Designing an LLM broker without selling arbitrage hype

Problem

The initial idea sounds simple: put an OpenAI-compatible API in front of several providers and route requests by cost, latency, or quality. The risky part is assuming that this is enough to be a product. Providers change models, limits, and terms; a serious broker cannot depend on avoiding quotas or promising almost-free tokens.

Decision

The repo frames it as an executable v1: FastAPI exposes /v1/chat/completions, clients use public aliases such as auto, fast, and smart, and LiteLLM acts as the routing and fallback layer. The user is not buying a specific provider; they are buying a stable interface.

For billing, the core is a Postgres credit_ledger. The API estimates cost before calling a model, checks balance, and then debits against reported usage. Redis + ARQ separate batch execution, and the Telegram bot works as an onboarding channel without maintaining a parallel balance.

Tradeoffs

The v1 prioritizes contract and accounting over flashier features such as streaming.
USDC topups are modeled, but real onchain reconciliation is still a production requirement.
Aliases simplify UX, but final pricing needs provider/model granularity to avoid opaque margins.
Batch is a real opportunity if it charges for convenience and priority, not just token proxying.

Validation

The code already leaves some verifiable contracts: tests for alias resolution and the premium multiplier, an API health check, deterministic bot helpers, and a flow that records each request as queued, completed, or failed before touching the ledger.

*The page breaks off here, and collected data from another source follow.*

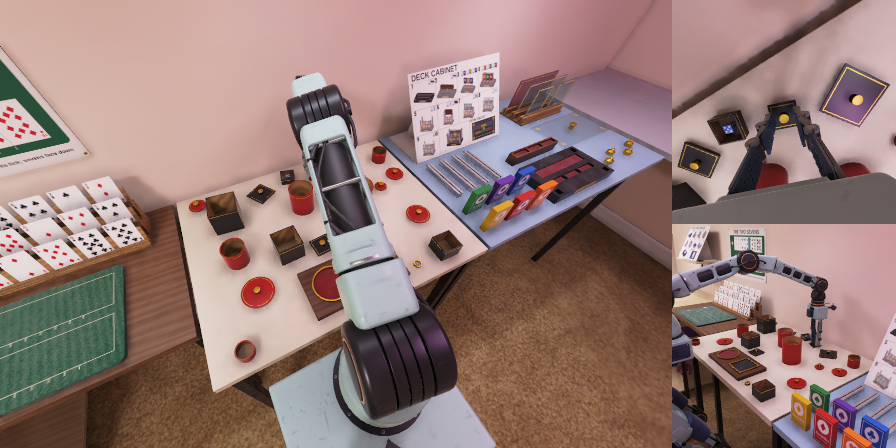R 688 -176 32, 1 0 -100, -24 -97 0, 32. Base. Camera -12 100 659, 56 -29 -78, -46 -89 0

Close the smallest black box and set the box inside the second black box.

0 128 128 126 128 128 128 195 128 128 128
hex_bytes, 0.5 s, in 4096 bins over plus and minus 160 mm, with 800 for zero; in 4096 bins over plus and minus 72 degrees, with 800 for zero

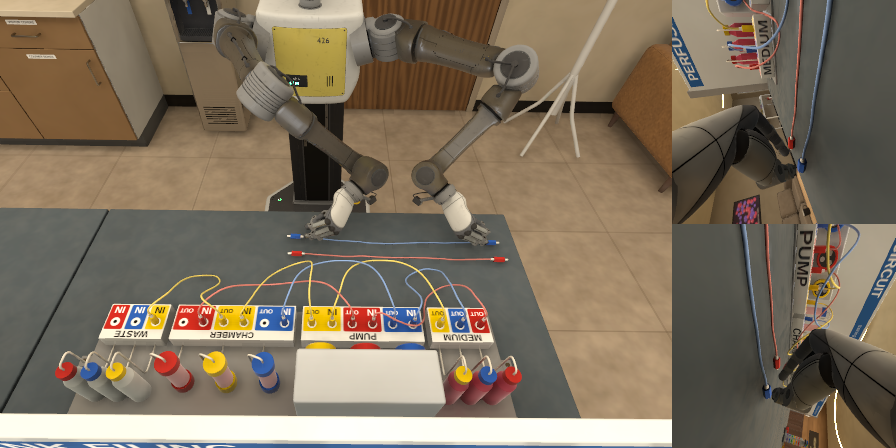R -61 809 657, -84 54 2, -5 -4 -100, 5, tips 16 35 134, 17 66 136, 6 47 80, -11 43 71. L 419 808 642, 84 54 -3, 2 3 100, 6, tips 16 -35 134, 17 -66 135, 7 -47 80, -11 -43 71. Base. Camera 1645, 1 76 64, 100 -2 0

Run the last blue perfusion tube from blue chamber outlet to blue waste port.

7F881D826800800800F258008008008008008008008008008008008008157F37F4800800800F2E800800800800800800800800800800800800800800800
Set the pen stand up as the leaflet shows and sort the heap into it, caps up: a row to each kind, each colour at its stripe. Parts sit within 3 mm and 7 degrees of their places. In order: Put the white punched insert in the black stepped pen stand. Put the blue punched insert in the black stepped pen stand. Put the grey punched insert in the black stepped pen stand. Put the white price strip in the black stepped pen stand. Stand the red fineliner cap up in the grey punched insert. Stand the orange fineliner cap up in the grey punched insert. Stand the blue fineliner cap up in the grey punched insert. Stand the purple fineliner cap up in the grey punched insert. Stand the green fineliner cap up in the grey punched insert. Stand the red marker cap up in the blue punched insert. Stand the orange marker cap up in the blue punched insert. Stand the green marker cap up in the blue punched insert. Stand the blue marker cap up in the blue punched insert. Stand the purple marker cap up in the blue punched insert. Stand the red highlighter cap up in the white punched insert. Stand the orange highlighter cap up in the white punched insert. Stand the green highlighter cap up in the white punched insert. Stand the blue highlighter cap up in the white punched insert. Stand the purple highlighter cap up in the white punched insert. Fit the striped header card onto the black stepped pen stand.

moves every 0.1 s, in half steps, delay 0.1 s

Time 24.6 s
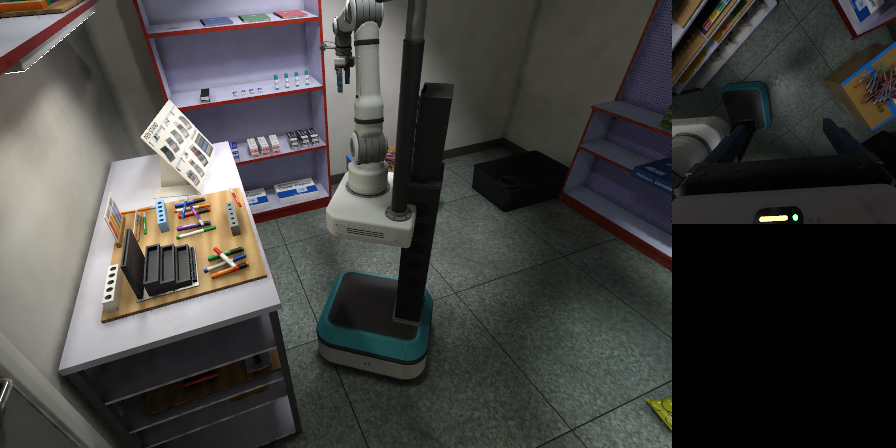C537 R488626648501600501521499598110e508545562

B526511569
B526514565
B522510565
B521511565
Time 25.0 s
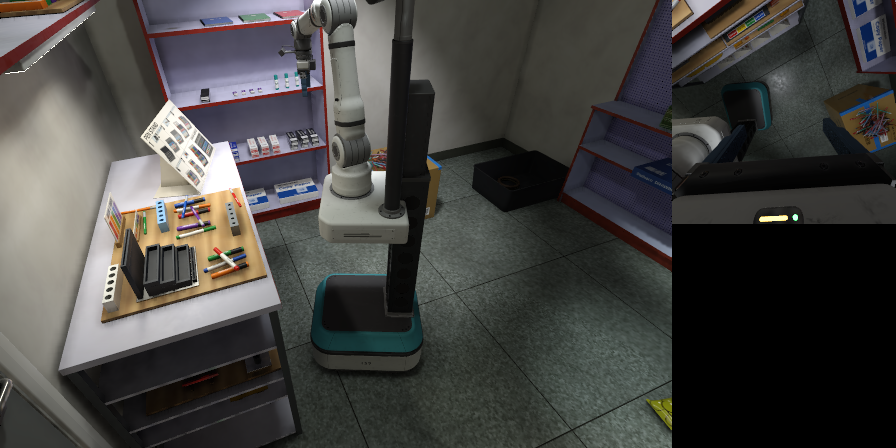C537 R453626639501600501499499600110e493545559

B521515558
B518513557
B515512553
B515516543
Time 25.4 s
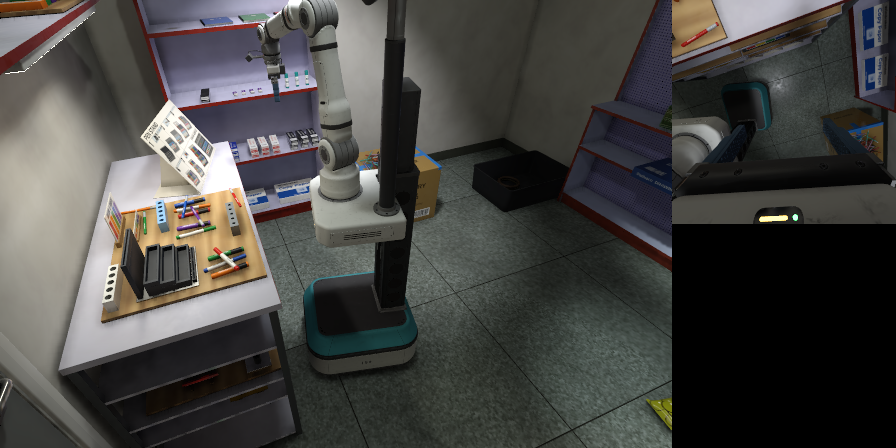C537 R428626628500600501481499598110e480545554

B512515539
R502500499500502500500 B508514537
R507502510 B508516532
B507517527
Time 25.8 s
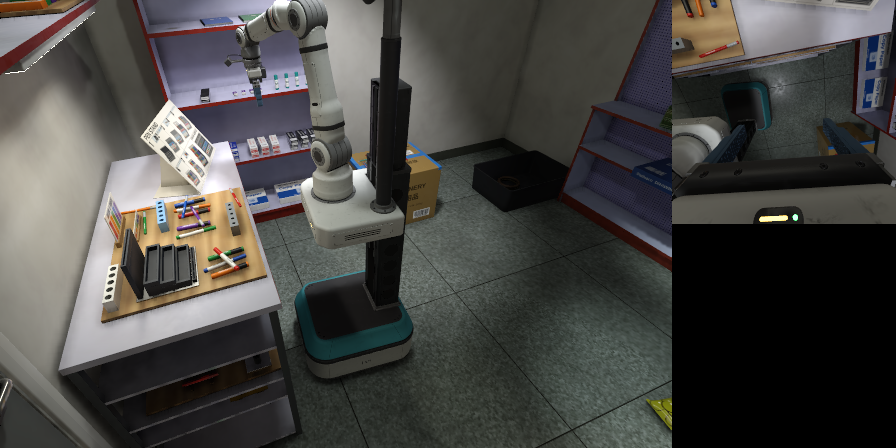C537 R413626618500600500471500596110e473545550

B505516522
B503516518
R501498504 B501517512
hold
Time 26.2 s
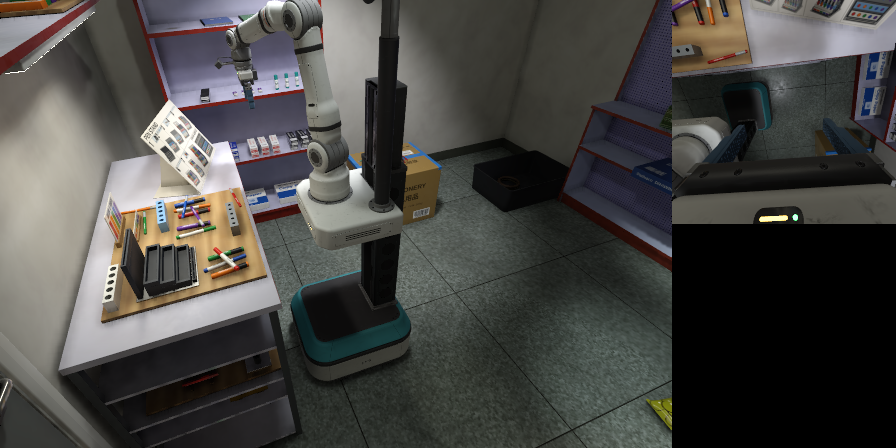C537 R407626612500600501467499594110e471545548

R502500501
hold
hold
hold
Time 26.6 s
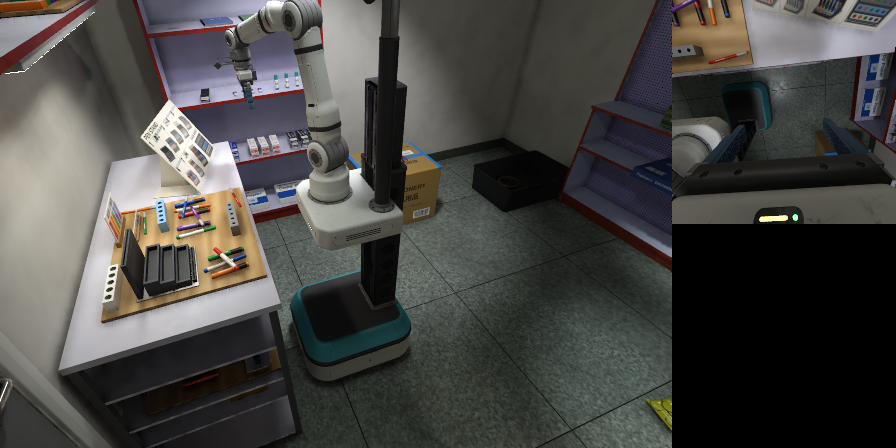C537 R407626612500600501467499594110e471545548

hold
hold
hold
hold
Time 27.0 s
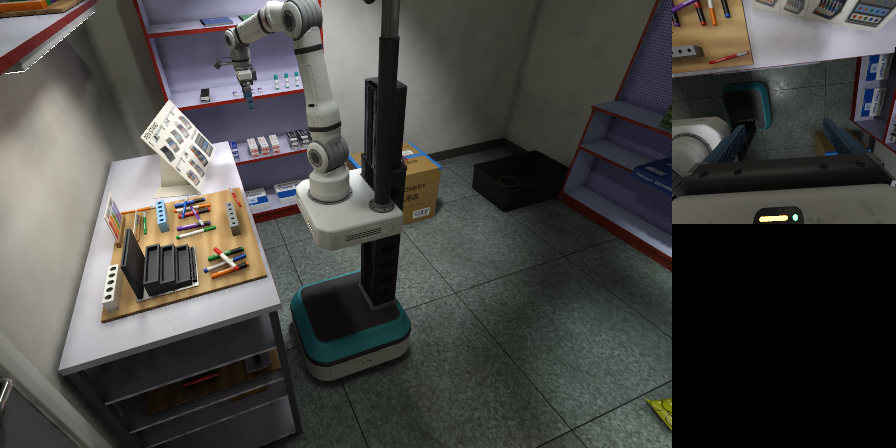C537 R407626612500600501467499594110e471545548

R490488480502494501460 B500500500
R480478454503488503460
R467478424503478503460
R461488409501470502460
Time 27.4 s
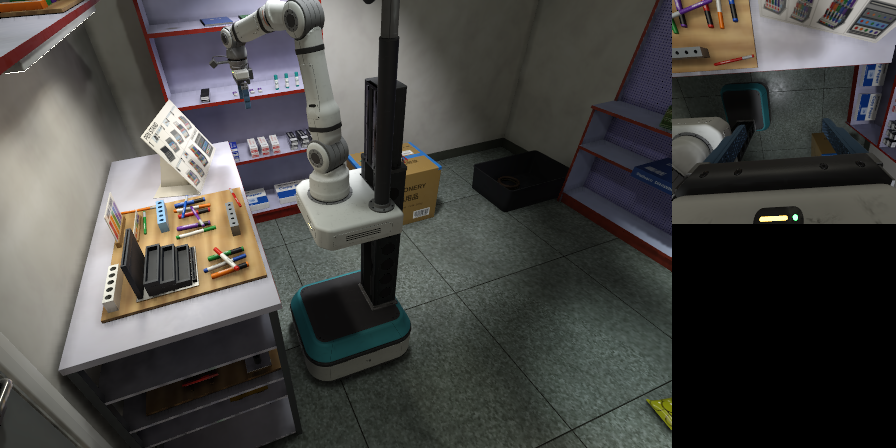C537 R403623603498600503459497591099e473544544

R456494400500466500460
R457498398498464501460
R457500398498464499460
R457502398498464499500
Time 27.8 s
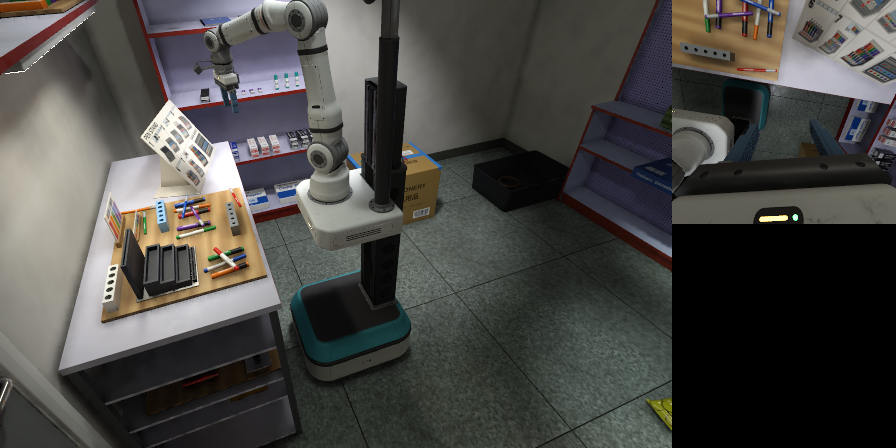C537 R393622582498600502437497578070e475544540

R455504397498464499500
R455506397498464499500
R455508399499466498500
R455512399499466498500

There is also an explicit risk list: migrating deprecated models, live providers in LiteLLM, exact billing, rate limits, streaming, observability, and an internal admin surface. That list is part of the value: it avoids presenting a scaffold as if it were production infrastructure.

Outcome

Scaffold with FastAPI, Postgres, Redis, ARQ, SQLAlchemy/Alembic, LiteLLM, and a Telegram bot.
OpenAI-compatible surface for integrating with existing SDKs and agents.
Ledger-based accounting instead of treating a materialized balance as the only source of truth.
Clear roadmap toward onchain integration, exact pricing, rate limiting, and real batch execution.

The technical and commercial conclusion is the same: the horizontal broker only makes sense as infrastructure. The more defensible product appears on top of it: vertical workflows that charge for outcomes, traceability, and convenience rather than raw inference resale.